Kommentar zu Trumps Rede
Ein politischer Tiefpunkt

Die Rede zur Lage der Nation war einmal so etwas wie der Superbowl der amerikanischen Politik. Die Amerikaner fieberten ihr entgegen, weil Präsidenten wie Ronald Reagan und Bill Clinton sie nutzten, um eine Agenda zu setzen und ihre Politik zu erklären.

Mittwoch, 06.02.2019, 21:00 Uhr
Donald Trump, Präsident der USA, trifft für seine Rede zur Lage der Nation vor dem Kongress im Kapitol ein. Foto: Carolyn Kaster/AP/dpa

Mit Donald Trumps erst verschobener und nun nachgeholter »State of the Union«-Rede erreichte der Auftritt einen ähnlichen Tiefpunkt wie zwei Tage zuvor die Halbzeitshow des weltgrößten Sportereignisses. Ihr fehlte es an Substanz, Echtheit und Unterhaltungswert.

Trump hetzte in gewohnter Manier über Einwanderer

Das lag zunächst einmal an dem Redner, dessen Appell zu nationaler Einheit jede Glaubwürdigkeit fehlte. Derselbe Mann, der eben noch über eine erfundene Krise an der Grenze für die längste Haushaltssperre in der Geschichte der USA gesorgt hat, gab sich plötzlich als einer, der für Kompromisse, Kooperation und Gemeinsamkeit wirbt.

Ohne den Teleprompter hätte der Präsident diese Worte wohl kaum über die Lippen gebracht. Und in der Mitte der Rede machte er deutlich, wie wenig ihm der Sinn tatsächlich danach steht. Da malte er erneut eine Krise an der Grenze an die Wand und hetzte in gewohnter Manier über Einwanderer.

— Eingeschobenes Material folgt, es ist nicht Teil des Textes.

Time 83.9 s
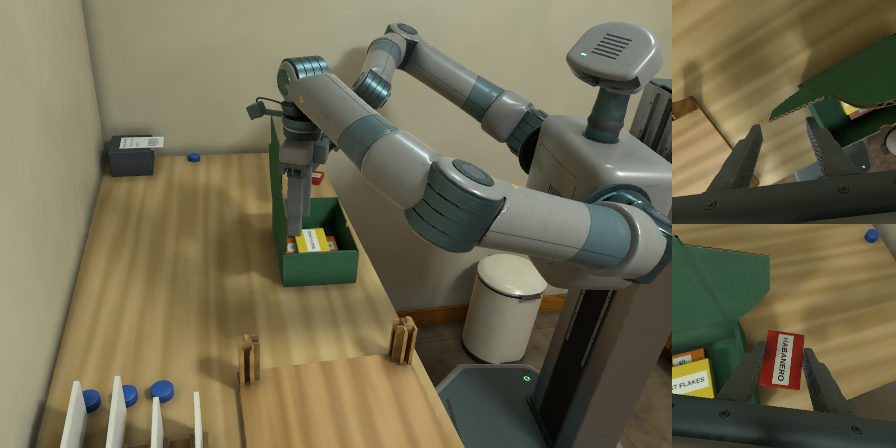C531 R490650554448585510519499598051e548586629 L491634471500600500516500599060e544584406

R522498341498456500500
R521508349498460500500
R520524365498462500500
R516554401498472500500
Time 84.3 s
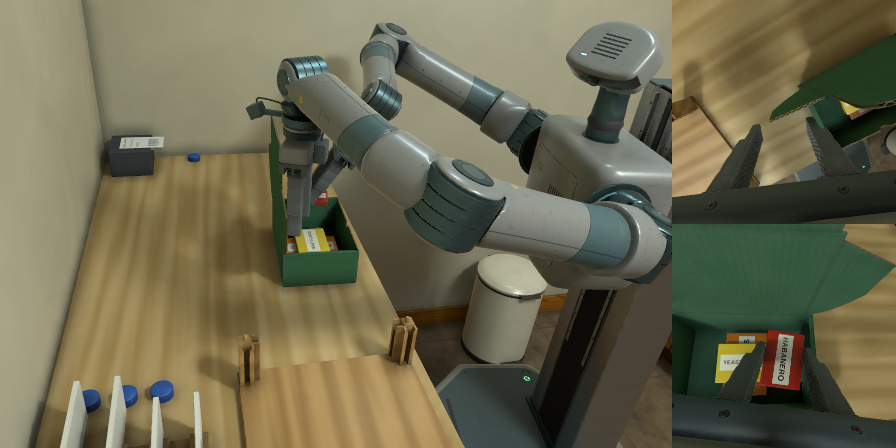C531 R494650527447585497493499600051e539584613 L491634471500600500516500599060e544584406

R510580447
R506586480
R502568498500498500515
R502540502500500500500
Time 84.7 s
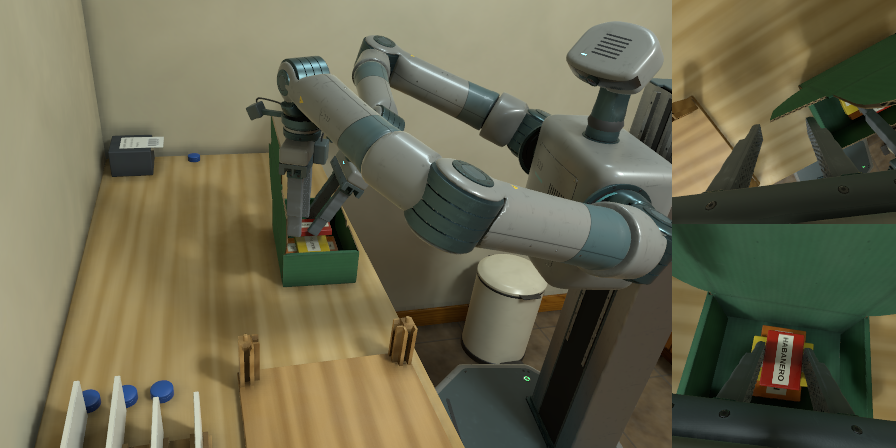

»Ich werde die Mauer bauen«: Dieser Satz signalisiert eine erneute Eskalation des Streits mit der neuen Mehrheit im Repräsentantenhaus, die ihm das Geld dafür nicht geben wird. Der einzig überparteiliche Moment kam unbeabsichtigt. Das war die Passage, in der Trump darüber sprach, dass nun eine Rekordzahl an Frauen im Kongress sitzen. Dummerweise handelt es sich um Demokratinnen, die wegen des Präsidenten in Rekordzahl gewählt wurden. Die im Weiß der frühen Frauenrechtlerinnen gekleideten Politikerinnen führten sprichwörtlich einen Freudentanz auf.

Dieser Präsident meint es nicht ernst

Nein, dieser Präsident meint es nicht ernst, sich mit den Demokraten die Macht zu teilen. Er will sie dominieren und fordert den Konflikt heraus.

Wenig versöhnlich klingt auch, was er im außenpolitischen Teil seiner Rede zu sagen hatte. Trump feierte die höheren Nato-Beiträge der Alliierten wie den Sieg über einen Gegner, insistierte rechthaberisch auf der Richtigkeit seines Rückzugs aus Syrien und Afghanistan und zeigte keinerlei Kompromissbereitschaft beim Handel. Die einzige Nachricht der mehr als einstündigen Rede war die Ankündigung eines zweiten Gipfels mit Kim Jong Un in Vietnam. Wofür auch immer dieser gut sein mag, nachdem Kim sich schon an die Vereinbarungen des ersten Gipfels nicht gehalten hat.

Wäre Trump ehrlich gewesen, hätte er die Lage der Nation als angespannt, zerrissen und gefährdet beschrieben. Dass er das Gegenteil behauptete, unterstreicht, wie absurd diese einstmals wichtige Rede des US-Präsidenten geworden ist.